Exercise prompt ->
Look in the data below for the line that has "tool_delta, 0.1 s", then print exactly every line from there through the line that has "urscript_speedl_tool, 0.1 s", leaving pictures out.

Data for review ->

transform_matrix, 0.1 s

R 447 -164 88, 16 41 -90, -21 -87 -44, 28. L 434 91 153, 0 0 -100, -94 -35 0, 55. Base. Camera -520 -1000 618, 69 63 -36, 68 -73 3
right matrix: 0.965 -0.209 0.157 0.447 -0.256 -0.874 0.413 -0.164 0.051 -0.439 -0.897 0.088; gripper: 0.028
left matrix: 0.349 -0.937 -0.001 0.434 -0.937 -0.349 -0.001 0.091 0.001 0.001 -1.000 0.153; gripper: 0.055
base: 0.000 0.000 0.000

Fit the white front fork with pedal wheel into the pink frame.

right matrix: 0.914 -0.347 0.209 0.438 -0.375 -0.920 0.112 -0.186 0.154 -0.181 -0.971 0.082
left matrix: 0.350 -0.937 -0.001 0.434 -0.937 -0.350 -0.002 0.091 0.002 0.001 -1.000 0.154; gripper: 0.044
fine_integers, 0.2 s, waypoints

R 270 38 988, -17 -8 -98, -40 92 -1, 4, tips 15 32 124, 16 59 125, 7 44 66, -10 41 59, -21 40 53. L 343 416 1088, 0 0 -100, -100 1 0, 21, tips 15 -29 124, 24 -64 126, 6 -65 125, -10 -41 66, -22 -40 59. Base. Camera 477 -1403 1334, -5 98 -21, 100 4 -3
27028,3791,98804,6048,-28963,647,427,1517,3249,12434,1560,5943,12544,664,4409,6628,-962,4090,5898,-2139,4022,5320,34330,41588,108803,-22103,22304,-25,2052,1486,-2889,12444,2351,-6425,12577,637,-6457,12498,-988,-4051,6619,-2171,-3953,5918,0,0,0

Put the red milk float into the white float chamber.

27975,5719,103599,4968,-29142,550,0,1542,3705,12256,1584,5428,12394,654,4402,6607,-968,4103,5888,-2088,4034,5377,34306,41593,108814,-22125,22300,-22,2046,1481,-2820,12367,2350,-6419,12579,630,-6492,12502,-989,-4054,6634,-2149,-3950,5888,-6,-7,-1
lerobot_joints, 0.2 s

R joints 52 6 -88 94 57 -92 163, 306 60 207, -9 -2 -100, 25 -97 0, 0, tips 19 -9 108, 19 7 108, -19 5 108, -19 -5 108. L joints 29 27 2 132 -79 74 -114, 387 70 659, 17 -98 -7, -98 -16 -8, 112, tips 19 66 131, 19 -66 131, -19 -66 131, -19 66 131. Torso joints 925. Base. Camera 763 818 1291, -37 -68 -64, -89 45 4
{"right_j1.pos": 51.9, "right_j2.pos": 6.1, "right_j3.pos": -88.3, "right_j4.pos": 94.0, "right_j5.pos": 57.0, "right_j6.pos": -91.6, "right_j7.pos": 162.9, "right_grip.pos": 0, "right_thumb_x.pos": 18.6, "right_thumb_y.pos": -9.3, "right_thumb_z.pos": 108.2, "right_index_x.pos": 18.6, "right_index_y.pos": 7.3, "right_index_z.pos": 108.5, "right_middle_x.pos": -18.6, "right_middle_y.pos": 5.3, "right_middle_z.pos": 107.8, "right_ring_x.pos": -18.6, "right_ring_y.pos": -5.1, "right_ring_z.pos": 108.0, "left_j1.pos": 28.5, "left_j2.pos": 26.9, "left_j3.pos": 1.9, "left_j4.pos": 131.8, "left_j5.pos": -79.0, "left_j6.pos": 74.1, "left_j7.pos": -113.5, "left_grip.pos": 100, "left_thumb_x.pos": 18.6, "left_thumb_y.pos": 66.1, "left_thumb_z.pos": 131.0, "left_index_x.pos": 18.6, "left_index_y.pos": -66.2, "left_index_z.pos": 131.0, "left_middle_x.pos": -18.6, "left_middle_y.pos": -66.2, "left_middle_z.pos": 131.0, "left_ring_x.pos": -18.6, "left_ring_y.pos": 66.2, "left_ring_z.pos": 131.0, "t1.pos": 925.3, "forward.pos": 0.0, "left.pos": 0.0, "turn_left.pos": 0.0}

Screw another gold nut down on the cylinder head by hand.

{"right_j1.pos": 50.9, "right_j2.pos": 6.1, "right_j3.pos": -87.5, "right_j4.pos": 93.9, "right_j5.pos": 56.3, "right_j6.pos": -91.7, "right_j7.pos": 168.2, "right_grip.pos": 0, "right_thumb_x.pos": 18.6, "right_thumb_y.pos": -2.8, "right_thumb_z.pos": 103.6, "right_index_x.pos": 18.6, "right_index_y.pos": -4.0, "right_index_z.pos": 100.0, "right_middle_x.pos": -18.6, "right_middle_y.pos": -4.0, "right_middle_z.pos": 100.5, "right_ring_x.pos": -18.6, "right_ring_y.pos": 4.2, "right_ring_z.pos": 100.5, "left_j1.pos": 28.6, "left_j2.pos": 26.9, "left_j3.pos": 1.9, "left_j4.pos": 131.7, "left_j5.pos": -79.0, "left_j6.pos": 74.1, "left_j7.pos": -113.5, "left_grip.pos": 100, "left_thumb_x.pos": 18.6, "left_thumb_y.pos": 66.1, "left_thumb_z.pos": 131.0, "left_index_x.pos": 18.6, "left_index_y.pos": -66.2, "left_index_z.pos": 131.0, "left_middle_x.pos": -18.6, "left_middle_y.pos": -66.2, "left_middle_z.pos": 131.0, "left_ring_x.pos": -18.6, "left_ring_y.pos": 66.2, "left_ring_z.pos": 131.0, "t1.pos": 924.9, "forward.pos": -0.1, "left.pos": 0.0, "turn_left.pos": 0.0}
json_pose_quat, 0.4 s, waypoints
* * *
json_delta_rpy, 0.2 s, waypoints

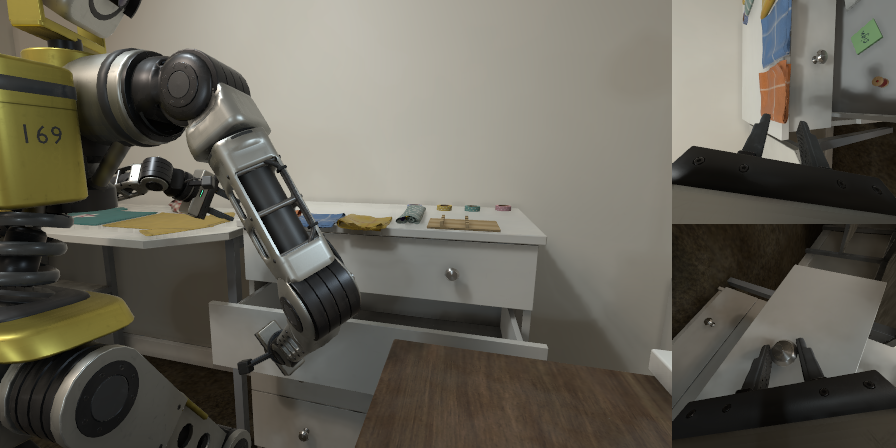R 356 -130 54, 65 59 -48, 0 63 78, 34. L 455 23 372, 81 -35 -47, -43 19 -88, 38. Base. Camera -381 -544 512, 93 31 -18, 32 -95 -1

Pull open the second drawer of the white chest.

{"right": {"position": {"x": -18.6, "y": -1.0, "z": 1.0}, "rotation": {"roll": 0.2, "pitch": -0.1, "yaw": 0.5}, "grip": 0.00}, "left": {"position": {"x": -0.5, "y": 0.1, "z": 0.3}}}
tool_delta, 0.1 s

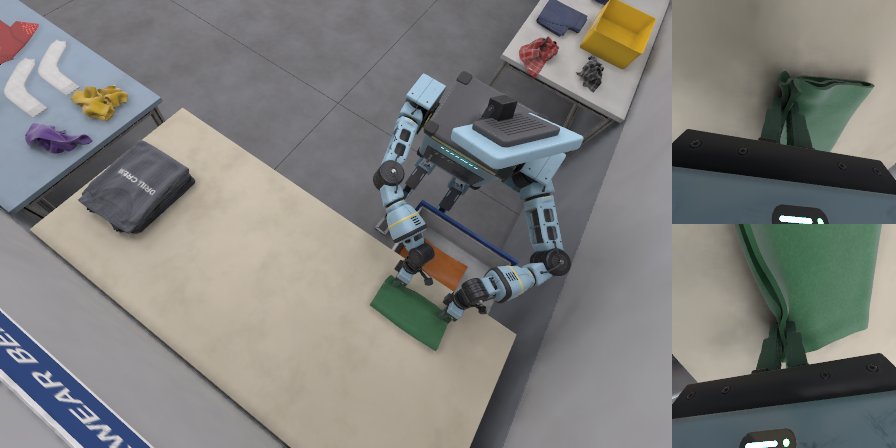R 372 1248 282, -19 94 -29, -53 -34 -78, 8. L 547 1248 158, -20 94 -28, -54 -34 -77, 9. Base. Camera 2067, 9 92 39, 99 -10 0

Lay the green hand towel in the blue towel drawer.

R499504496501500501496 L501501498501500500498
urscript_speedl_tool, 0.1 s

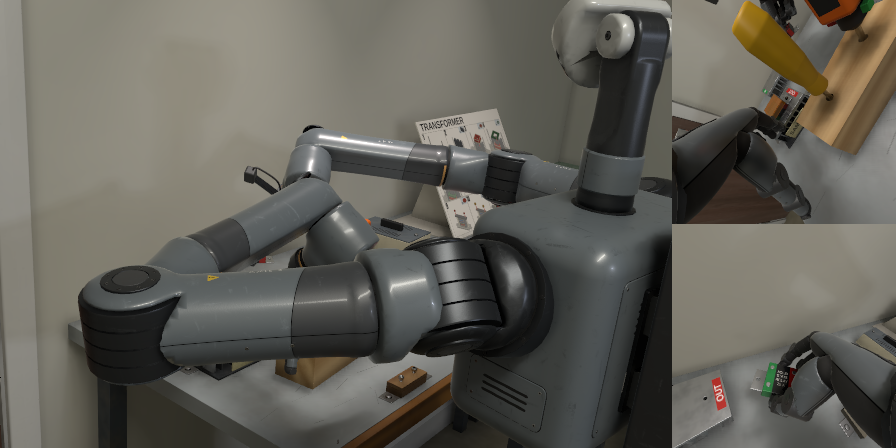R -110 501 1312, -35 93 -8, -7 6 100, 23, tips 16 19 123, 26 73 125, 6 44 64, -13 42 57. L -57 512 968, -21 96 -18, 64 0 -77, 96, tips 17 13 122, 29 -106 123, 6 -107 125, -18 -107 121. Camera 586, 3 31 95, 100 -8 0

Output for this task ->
tool_delta, 0.1 s

R 372 1248 282, -19 94 -29, -53 -34 -78, 8. L 547 1248 158, -20 94 -28, -54 -34 -77, 9. Base. Camera 2067, 9 92 39, 99 -10 0

Lay the green hand towel in the blue towel drawer.

R499504496501500501496 L501501498501500500498
urscript_speedl_tool, 0.1 s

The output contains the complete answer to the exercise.